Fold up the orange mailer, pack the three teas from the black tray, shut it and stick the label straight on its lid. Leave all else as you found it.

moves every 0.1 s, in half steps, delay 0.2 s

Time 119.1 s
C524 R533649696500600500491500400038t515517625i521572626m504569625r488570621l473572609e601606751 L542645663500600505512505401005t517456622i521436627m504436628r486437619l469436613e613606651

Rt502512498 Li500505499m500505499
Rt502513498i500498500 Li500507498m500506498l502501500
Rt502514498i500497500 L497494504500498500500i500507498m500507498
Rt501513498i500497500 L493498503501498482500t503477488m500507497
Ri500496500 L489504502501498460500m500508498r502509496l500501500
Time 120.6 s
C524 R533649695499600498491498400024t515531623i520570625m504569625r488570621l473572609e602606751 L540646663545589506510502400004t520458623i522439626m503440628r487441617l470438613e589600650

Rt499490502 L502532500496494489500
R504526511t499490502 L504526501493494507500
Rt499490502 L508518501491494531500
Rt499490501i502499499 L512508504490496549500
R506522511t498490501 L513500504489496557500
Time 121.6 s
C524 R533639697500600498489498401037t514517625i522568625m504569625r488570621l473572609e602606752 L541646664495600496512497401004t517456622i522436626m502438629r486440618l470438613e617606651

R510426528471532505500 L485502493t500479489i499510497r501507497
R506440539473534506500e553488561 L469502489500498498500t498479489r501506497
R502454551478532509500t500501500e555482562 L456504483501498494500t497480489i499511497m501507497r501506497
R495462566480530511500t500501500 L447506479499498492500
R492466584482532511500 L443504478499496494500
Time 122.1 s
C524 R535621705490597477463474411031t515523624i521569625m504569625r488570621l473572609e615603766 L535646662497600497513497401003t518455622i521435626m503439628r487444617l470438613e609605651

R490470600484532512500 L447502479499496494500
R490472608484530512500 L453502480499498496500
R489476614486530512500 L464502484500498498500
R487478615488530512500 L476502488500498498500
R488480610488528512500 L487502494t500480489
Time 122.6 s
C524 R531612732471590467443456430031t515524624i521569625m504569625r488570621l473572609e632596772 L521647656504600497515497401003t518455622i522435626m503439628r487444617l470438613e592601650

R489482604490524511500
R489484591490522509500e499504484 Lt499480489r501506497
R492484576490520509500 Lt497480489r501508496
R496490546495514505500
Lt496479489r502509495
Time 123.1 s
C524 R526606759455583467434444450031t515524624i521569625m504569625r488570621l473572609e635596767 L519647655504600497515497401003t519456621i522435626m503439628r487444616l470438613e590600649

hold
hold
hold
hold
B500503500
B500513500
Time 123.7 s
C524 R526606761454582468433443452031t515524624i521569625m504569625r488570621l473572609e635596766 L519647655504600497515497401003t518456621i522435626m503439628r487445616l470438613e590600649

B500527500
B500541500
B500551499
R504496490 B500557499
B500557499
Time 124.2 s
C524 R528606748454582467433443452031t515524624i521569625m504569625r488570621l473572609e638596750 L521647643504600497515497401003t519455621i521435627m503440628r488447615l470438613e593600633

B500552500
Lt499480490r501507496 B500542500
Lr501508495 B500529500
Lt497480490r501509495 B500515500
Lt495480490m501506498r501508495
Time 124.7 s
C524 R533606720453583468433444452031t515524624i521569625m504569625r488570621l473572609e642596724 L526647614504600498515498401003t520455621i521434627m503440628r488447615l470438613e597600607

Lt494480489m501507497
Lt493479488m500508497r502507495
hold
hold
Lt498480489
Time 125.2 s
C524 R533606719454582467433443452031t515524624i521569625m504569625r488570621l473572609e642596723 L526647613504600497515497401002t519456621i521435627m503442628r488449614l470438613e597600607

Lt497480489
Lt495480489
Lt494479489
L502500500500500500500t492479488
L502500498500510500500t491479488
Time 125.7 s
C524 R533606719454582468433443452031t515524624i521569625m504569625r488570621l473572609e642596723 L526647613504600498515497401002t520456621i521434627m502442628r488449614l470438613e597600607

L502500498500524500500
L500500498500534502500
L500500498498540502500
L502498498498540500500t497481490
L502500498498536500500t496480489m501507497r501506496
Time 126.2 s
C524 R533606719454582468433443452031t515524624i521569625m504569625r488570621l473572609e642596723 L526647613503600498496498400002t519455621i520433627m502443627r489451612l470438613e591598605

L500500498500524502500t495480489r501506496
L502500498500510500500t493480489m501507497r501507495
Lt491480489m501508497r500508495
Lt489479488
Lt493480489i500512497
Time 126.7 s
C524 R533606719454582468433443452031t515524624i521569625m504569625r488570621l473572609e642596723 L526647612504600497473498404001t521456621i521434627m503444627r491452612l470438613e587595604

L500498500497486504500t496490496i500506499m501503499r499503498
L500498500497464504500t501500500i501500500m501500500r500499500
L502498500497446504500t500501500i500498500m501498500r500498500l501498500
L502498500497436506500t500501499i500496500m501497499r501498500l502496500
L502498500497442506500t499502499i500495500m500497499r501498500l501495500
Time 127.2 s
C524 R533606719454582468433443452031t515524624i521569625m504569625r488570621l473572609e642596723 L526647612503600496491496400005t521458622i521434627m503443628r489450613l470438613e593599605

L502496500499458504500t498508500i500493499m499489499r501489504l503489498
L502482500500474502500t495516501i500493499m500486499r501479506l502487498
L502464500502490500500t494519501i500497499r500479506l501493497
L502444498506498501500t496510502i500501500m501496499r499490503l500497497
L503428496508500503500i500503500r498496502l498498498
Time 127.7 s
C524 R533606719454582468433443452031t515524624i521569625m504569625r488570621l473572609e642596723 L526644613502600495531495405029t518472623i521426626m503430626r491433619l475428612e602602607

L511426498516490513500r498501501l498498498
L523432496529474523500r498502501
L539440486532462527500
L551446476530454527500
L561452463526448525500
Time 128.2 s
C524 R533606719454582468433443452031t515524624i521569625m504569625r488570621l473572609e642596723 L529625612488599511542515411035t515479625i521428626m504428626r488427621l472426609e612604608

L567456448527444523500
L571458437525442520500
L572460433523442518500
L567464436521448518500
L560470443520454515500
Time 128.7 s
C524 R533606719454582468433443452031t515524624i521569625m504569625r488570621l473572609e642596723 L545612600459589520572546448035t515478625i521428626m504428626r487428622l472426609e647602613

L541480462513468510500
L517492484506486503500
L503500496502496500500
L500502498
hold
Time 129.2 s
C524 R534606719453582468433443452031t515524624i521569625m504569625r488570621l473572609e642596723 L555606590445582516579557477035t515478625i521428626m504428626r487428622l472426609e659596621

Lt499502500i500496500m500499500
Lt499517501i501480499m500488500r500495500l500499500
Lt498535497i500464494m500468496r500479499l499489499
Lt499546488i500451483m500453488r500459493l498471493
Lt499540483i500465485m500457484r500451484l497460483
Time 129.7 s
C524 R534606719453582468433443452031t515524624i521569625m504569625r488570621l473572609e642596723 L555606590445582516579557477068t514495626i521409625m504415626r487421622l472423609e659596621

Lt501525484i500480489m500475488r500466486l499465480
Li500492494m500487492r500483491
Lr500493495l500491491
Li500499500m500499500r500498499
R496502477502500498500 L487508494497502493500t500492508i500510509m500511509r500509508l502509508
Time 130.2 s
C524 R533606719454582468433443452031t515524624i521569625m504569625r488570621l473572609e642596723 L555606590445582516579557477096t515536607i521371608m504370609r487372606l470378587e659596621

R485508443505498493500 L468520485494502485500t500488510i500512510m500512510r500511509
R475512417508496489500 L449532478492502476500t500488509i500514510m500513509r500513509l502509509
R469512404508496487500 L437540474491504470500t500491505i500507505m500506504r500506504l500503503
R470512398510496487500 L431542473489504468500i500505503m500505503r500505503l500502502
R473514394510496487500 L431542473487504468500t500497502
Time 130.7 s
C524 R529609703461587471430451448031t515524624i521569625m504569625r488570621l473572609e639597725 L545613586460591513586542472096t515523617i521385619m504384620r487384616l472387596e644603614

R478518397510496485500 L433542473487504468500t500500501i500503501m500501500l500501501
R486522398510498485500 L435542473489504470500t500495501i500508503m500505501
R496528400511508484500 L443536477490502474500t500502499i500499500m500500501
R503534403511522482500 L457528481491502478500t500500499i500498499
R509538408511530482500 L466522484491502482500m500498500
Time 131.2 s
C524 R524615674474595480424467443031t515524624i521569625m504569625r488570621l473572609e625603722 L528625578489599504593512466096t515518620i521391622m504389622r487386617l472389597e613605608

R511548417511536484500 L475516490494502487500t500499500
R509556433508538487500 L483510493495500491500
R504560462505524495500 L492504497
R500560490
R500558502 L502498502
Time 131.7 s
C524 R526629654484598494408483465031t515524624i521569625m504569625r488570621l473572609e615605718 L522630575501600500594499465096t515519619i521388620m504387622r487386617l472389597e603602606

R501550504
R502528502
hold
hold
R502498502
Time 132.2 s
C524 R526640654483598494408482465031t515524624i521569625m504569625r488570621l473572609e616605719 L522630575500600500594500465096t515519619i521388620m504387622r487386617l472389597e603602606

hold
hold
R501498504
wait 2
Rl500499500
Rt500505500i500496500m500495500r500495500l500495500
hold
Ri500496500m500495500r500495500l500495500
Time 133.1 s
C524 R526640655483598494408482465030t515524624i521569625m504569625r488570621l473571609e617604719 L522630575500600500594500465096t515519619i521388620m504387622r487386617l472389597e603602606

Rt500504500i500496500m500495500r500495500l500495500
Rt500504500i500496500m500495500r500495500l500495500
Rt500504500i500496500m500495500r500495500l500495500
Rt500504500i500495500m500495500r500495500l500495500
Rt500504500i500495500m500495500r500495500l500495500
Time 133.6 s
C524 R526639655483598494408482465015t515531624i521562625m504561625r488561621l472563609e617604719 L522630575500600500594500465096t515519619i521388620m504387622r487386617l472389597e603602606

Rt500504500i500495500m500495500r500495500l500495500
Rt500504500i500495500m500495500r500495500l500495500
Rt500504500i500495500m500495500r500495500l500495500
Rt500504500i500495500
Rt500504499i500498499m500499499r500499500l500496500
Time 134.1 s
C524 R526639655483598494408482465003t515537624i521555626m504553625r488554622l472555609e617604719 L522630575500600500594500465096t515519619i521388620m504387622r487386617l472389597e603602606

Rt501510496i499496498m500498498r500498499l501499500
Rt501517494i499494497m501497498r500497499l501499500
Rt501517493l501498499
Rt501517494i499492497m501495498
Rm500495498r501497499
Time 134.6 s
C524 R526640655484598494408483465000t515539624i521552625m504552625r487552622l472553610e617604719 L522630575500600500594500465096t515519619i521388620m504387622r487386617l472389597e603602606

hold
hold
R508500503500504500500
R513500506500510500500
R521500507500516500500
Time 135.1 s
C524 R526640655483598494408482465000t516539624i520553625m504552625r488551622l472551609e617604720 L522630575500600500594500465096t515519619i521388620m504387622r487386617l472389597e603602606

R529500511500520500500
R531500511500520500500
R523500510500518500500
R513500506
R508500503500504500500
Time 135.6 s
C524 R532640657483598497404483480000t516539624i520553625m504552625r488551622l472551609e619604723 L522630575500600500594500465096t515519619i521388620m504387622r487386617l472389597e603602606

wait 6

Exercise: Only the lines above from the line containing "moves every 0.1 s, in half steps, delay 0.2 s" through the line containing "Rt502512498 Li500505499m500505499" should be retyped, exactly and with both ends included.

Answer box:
moves every 0.1 s, in half steps, delay 0.2 s

Time 119.1 s
C524 R533649696500600500491500400038t515517625i521572626m504569625r488570621l473572609e601606751 L542645663500600505512505401005t517456622i521436627m504436628r486437619l469436613e613606651

Rt502512498 Li500505499m500505499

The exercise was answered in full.